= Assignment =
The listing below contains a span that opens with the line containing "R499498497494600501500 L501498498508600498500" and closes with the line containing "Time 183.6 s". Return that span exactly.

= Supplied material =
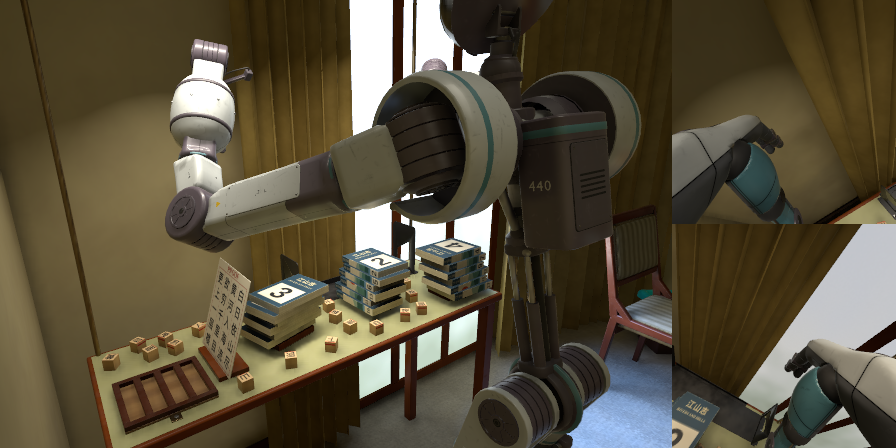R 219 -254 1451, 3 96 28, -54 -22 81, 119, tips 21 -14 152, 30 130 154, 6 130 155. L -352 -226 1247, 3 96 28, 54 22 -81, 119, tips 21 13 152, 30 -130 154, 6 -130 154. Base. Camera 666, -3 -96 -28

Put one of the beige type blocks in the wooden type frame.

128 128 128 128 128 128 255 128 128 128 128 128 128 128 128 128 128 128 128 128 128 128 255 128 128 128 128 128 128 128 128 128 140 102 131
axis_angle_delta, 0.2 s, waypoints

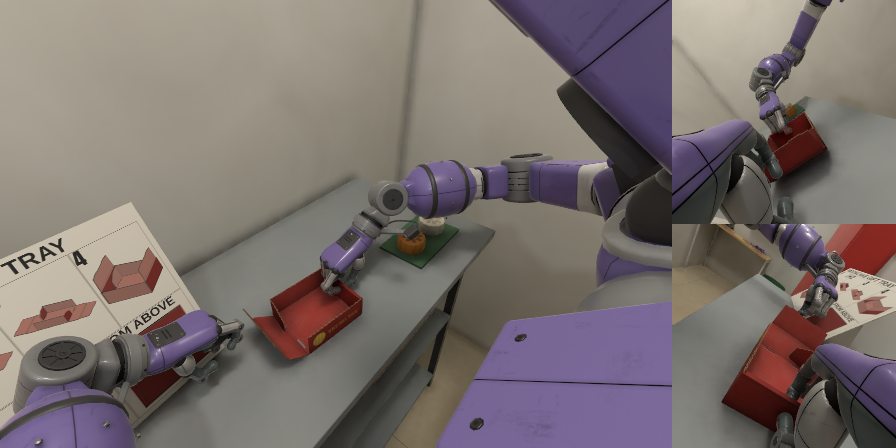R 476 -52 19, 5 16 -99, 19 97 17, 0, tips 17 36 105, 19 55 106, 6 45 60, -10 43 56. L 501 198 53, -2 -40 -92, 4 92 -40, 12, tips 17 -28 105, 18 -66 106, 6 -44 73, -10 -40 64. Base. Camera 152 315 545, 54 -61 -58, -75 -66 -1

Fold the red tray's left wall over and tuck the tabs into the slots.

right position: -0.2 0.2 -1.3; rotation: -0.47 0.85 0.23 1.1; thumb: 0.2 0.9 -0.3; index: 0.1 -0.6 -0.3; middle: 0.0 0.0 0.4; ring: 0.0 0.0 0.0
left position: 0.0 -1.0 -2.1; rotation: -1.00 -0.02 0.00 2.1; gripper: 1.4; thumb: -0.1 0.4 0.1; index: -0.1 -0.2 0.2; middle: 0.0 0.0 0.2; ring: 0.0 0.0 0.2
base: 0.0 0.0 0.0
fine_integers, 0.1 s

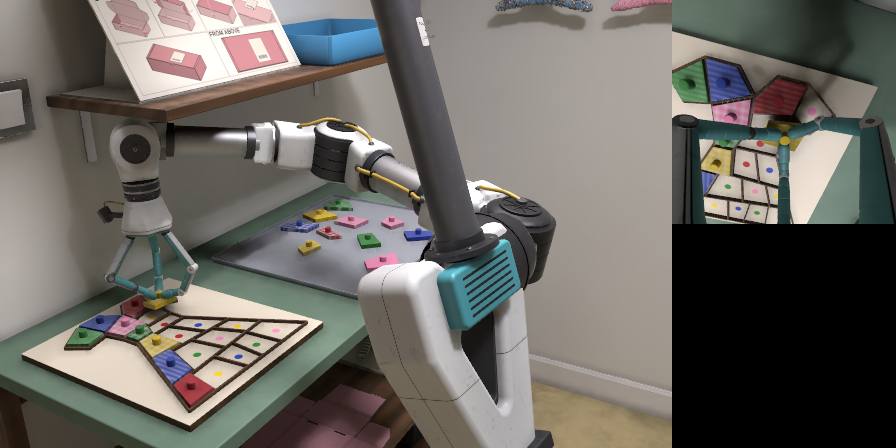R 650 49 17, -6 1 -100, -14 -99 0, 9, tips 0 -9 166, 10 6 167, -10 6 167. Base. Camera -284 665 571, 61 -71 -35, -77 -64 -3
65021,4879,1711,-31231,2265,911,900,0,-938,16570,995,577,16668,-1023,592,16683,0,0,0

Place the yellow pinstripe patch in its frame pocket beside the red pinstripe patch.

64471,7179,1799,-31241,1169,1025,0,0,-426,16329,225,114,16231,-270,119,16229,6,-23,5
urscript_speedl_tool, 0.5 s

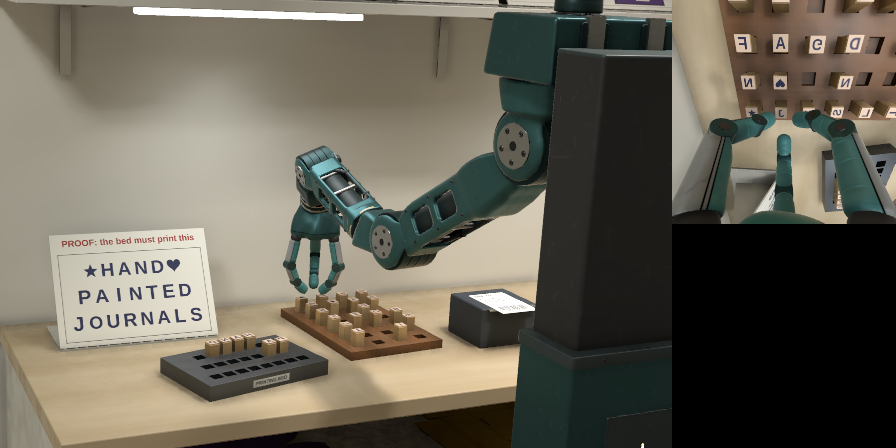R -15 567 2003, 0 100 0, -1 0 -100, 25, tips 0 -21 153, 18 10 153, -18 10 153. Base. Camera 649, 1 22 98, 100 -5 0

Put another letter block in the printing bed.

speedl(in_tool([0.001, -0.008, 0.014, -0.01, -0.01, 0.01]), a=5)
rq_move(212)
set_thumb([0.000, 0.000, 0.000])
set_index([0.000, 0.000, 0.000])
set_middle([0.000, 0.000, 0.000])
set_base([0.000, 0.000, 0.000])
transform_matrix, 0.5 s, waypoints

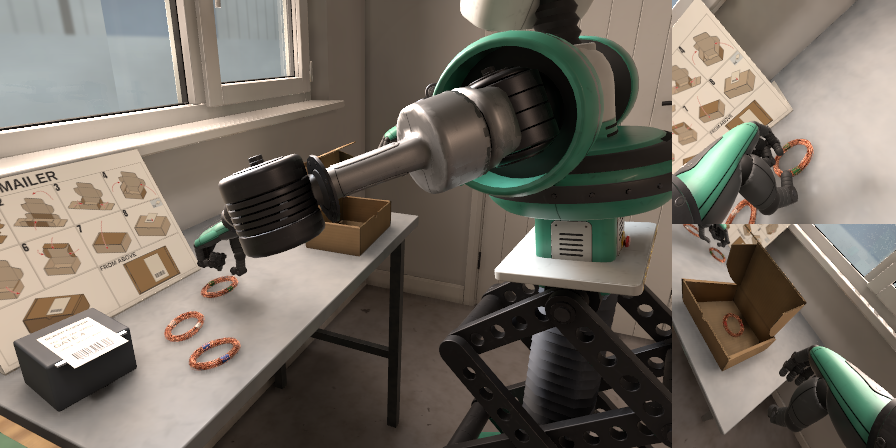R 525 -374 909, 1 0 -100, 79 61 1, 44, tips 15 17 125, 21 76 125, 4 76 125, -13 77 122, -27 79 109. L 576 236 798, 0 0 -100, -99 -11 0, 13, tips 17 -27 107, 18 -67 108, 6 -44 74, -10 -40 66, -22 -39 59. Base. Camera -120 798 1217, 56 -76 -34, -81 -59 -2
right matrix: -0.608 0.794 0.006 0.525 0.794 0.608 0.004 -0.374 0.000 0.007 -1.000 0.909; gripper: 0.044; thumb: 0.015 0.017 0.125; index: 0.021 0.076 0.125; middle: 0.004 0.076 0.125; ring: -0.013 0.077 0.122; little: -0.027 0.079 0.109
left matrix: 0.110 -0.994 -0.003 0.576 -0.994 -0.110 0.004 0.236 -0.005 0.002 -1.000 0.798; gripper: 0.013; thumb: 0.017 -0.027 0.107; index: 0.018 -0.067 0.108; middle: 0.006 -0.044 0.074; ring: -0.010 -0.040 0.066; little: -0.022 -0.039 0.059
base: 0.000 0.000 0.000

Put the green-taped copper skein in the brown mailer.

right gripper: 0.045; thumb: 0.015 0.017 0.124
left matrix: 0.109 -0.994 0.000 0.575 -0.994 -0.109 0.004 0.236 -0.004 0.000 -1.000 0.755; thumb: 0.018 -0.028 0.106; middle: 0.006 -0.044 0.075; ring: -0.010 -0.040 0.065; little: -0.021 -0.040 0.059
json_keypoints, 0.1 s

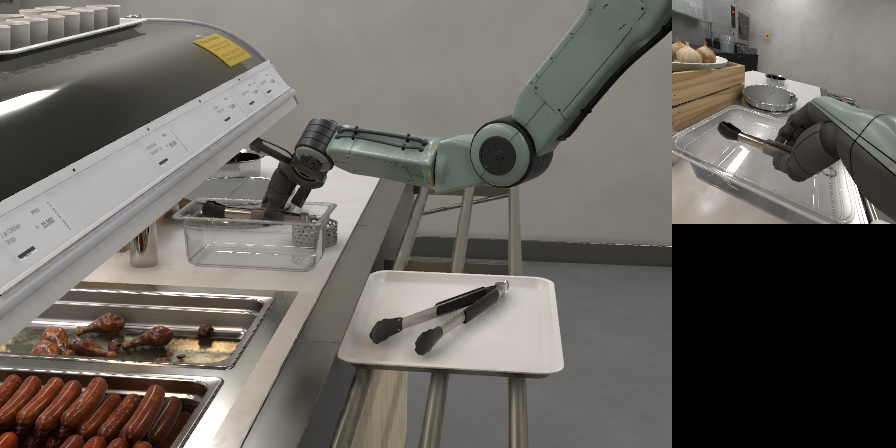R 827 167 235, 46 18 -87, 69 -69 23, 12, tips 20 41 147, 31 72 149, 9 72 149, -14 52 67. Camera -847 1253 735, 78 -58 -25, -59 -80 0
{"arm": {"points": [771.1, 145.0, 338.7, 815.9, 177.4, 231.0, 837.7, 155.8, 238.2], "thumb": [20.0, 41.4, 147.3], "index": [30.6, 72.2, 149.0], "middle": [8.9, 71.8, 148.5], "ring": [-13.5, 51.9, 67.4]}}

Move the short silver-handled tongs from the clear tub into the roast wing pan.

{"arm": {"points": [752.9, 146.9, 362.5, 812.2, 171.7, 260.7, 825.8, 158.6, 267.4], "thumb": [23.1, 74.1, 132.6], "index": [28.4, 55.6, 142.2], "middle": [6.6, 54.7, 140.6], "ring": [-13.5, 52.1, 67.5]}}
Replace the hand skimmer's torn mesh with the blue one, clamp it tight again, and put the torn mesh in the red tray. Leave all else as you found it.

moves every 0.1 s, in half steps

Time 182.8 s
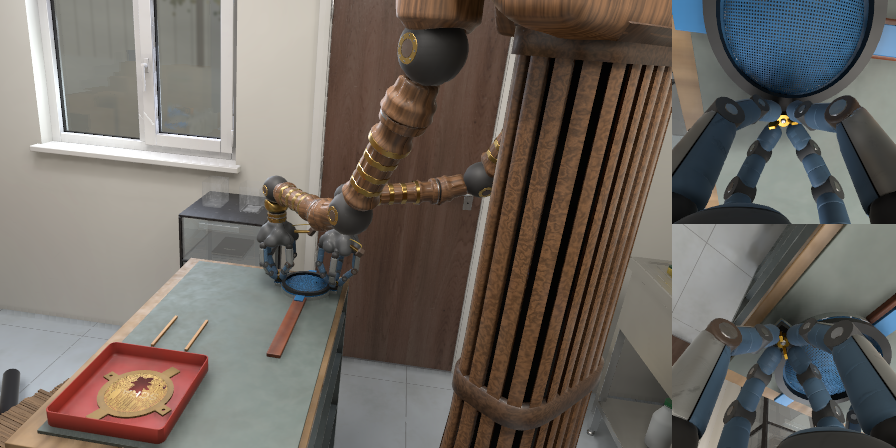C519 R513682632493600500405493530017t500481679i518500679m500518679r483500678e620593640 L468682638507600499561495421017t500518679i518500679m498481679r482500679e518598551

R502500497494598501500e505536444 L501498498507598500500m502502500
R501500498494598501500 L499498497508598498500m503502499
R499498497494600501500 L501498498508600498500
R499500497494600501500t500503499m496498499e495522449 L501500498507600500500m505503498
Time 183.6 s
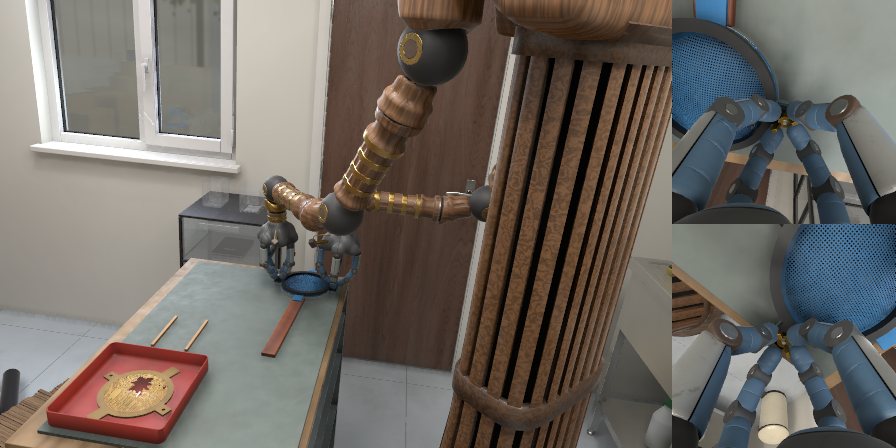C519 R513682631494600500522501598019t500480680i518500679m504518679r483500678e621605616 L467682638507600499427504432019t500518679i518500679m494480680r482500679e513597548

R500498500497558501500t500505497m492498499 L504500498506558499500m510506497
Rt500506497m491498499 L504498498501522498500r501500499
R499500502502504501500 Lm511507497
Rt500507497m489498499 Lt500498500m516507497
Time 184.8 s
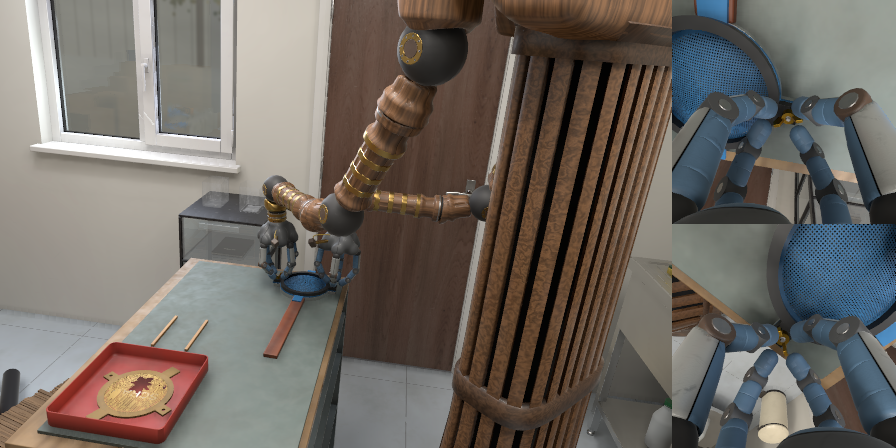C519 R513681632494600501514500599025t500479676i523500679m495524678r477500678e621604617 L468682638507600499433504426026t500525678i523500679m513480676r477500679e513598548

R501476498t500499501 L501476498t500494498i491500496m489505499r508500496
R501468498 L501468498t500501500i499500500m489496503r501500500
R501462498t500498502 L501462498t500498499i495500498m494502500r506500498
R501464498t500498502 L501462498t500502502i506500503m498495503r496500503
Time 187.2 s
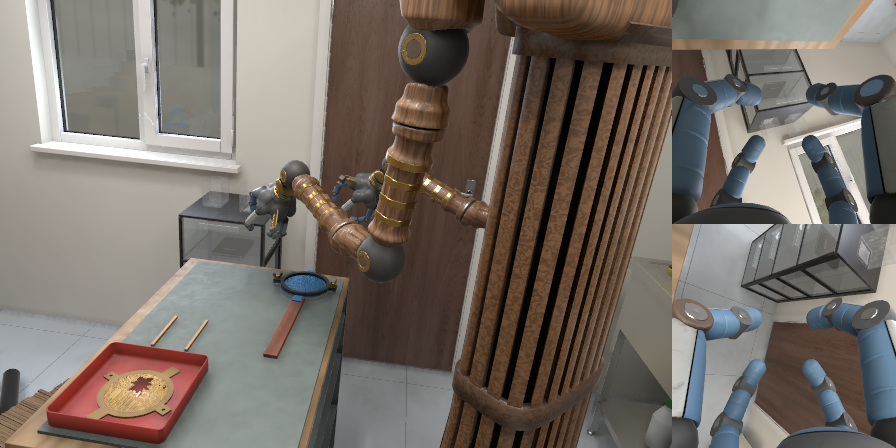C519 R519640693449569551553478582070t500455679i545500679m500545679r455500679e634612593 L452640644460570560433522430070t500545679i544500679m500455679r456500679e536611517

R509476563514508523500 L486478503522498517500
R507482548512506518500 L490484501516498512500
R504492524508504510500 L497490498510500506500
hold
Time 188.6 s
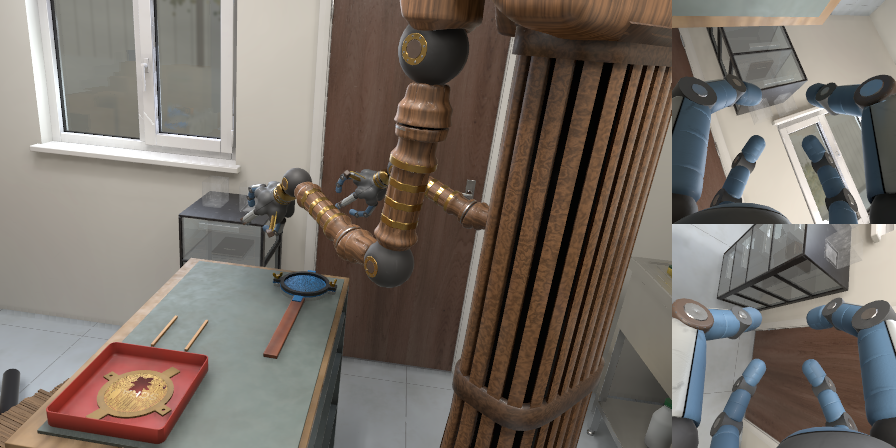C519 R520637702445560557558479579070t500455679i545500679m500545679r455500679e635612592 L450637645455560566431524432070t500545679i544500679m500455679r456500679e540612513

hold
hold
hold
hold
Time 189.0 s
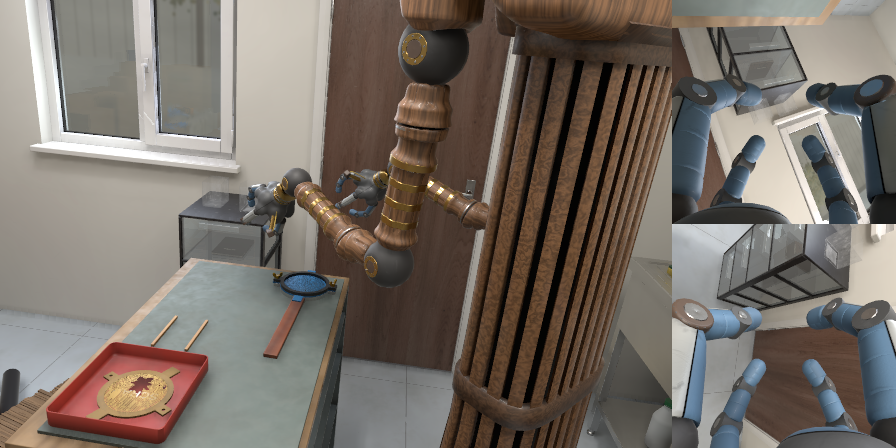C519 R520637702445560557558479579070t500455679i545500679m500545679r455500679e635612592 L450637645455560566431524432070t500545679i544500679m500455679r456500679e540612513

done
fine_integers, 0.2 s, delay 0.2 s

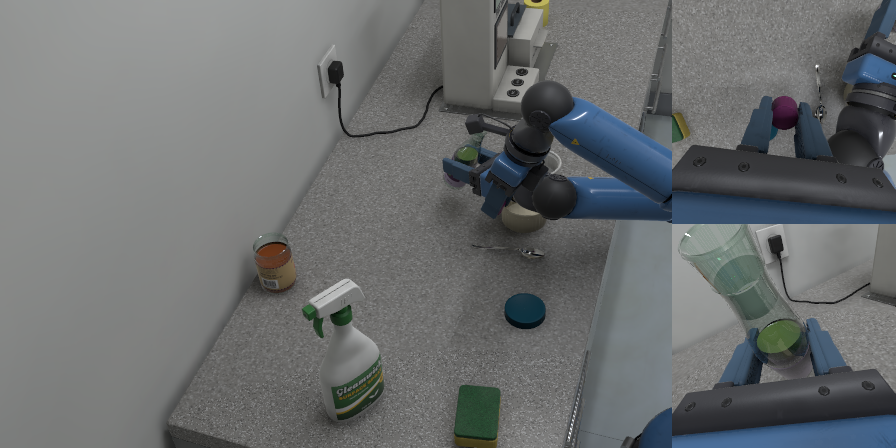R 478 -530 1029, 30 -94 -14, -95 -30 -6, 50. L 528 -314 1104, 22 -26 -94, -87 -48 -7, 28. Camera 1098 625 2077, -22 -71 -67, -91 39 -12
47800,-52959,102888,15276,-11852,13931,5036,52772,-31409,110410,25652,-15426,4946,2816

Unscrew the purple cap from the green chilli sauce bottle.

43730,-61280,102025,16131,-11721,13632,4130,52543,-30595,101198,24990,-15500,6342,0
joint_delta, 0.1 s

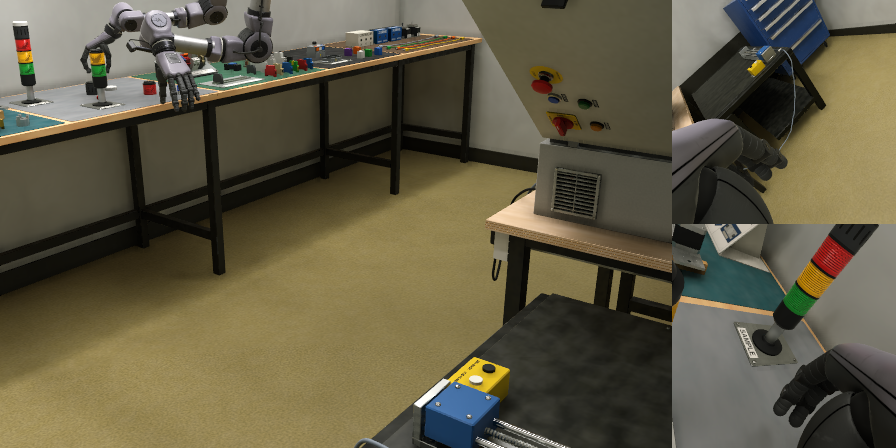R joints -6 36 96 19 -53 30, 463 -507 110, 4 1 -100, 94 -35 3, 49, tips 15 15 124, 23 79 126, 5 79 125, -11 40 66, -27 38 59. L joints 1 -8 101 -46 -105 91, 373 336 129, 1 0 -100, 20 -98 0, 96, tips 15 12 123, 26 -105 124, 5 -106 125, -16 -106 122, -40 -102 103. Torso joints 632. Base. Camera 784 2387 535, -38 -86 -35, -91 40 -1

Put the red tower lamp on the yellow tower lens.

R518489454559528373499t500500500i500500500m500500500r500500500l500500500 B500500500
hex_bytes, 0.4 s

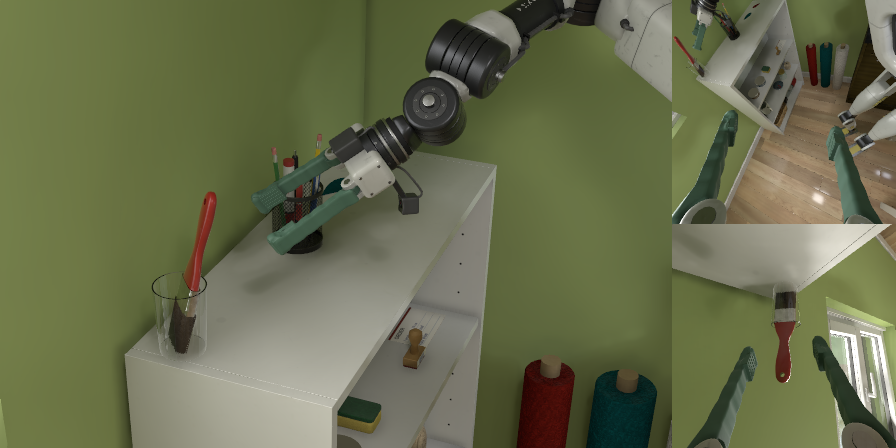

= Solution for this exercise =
R499498497494600501500 L501498498508600498500
R499500497494600501500t500503499m496498499e495522449 L501500498507600500500m505503498
Time 183.6 s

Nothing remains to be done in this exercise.